Мэри желала только одного, – чтобы Джоб Лег поскорее ушел. Ей не хотелось бросать работу и плакать при нем, а она никогда еще не ощущала такой потребности как следует выплакаться.
– Видишь ли, Мэри, – вдруг услышала она, – я подумал, что тебе может взгрустнуться сегодня, когда ты останешься одна, и раз Маргарет пошла посидеть со старушкой, я и решил составить тебе компанию. Очень мы с тобою славно провели вечерок, очень. И по душам побеседовали. Все хорошо – только вот почему это Маргарет до сих пор не идет?
– Да, может, она давно уже дома, – заметила Мэри.
– Нет, нет. Я уж позаботился, чтоб этого не случилось. Видишь? – И он вытащил из кармана большой ключ от входной двери. – Ей пришлось бы дожидаться меня на улице, а зачем же она станет это делать, если она знает, где меня найти.
– А одна-то она до дому доберется? – спросила Мэри.
– Да.

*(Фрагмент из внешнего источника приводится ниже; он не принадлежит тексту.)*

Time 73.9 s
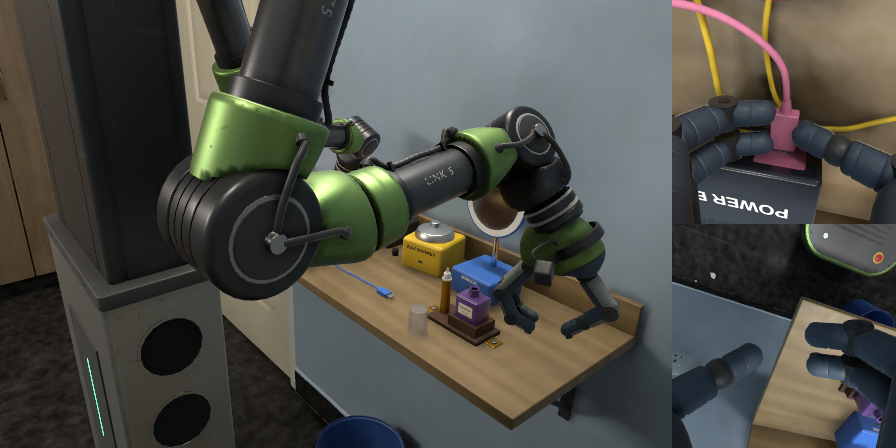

Сначала я боялся ее отпускать и шел следом, но так, что она, конечно, ничего не подозревала. Но, слава богу, ходит она очень уверенно – правда, немножко медленно и склонив голову набок, точно все время прислушивается. Как хорошо она переходит улицу! Постоит немножко, послушает – карету или телегу она, конечно, увидит, как большое темное пятно, но угадать, далеко ли это, не может, поэтому стоит и слушает. Да вот и она сама!